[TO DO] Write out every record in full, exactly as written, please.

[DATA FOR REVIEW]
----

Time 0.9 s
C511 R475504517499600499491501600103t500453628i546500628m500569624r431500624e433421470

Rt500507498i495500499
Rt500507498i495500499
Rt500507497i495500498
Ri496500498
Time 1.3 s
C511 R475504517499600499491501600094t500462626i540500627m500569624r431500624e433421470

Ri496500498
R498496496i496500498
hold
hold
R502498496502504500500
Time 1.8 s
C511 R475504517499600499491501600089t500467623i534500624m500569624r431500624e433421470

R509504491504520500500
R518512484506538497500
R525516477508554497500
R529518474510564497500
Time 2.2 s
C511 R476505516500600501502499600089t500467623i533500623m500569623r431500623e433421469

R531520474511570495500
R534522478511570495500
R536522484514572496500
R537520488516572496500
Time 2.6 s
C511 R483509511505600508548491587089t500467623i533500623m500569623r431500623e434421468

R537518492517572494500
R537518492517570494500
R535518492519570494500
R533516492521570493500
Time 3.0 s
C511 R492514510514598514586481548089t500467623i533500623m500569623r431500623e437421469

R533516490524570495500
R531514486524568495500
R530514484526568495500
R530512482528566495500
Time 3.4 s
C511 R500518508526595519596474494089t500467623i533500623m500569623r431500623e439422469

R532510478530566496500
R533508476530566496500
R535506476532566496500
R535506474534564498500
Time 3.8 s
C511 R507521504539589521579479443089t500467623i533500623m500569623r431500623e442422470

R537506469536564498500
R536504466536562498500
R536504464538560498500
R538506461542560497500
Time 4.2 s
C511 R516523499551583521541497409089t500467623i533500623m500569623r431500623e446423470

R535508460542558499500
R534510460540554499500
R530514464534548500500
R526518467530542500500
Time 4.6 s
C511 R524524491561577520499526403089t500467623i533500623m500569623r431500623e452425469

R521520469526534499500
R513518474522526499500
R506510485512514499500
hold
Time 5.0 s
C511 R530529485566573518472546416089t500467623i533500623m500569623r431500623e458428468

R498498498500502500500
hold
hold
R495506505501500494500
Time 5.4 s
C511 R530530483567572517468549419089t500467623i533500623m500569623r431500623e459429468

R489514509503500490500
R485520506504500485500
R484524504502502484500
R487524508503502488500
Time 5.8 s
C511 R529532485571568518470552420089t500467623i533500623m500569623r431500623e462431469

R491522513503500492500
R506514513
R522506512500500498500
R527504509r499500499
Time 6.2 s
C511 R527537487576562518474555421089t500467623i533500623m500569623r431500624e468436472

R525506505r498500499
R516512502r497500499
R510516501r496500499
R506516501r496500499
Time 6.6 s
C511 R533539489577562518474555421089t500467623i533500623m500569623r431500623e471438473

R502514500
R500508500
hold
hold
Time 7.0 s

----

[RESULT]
Time 0.9 s
C511 R475504517499600499491501600103t500453628i546500628m500569624r431500624e433421470

Rt500507498i495500499
Rt500507498i495500499
Rt500507497i495500498
Ri496500498
Time 1.3 s
C511 R475504517499600499491501600094t500462626i540500627m500569624r431500624e433421470

Ri496500498
R498496496i496500498
hold
hold
R502498496502504500500
Time 1.8 s
C511 R475504517499600499491501600089t500467623i534500624m500569624r431500624e433421470

R509504491504520500500
R518512484506538497500
R525516477508554497500
R529518474510564497500
Time 2.2 s
C511 R476505516500600501502499600089t500467623i533500623m500569623r431500623e433421469

R531520474511570495500
R534522478511570495500
R536522484514572496500
R537520488516572496500
Time 2.6 s
C511 R483509511505600508548491587089t500467623i533500623m500569623r431500623e434421468

R537518492517572494500
R537518492517570494500
R535518492519570494500
R533516492521570493500
Time 3.0 s
C511 R492514510514598514586481548089t500467623i533500623m500569623r431500623e437421469

R533516490524570495500
R531514486524568495500
R530514484526568495500
R530512482528566495500
Time 3.4 s
C511 R500518508526595519596474494089t500467623i533500623m500569623r431500623e439422469

R532510478530566496500
R533508476530566496500
R535506476532566496500
R535506474534564498500
Time 3.8 s
C511 R507521504539589521579479443089t500467623i533500623m500569623r431500623e442422470

R537506469536564498500
R536504466536562498500
R536504464538560498500
R538506461542560497500
Time 4.2 s
C511 R516523499551583521541497409089t500467623i533500623m500569623r431500623e446423470

R535508460542558499500
R534510460540554499500
R530514464534548500500
R526518467530542500500
Time 4.6 s
C511 R524524491561577520499526403089t500467623i533500623m500569623r431500623e452425469

R521520469526534499500
R513518474522526499500
R506510485512514499500
hold
Time 5.0 s
C511 R530529485566573518472546416089t500467623i533500623m500569623r431500623e458428468

R498498498500502500500
hold
hold
R495506505501500494500
Time 5.4 s
C511 R530530483567572517468549419089t500467623i533500623m500569623r431500623e459429468

R489514509503500490500
R485520506504500485500
R484524504502502484500
R487524508503502488500
Time 5.8 s
C511 R529532485571568518470552420089t500467623i533500623m500569623r431500623e462431469

R491522513503500492500
R506514513
R522506512500500498500
R527504509r499500499
Time 6.2 s
C511 R527537487576562518474555421089t500467623i533500623m500569623r431500624e468436472

R525506505r498500499
R516512502r497500499
R510516501r496500499
R506516501r496500499
Time 6.6 s
C511 R533539489577562518474555421089t500467623i533500623m500569623r431500623e471438473

R502514500
R500508500
hold
hold
Time 7.0 s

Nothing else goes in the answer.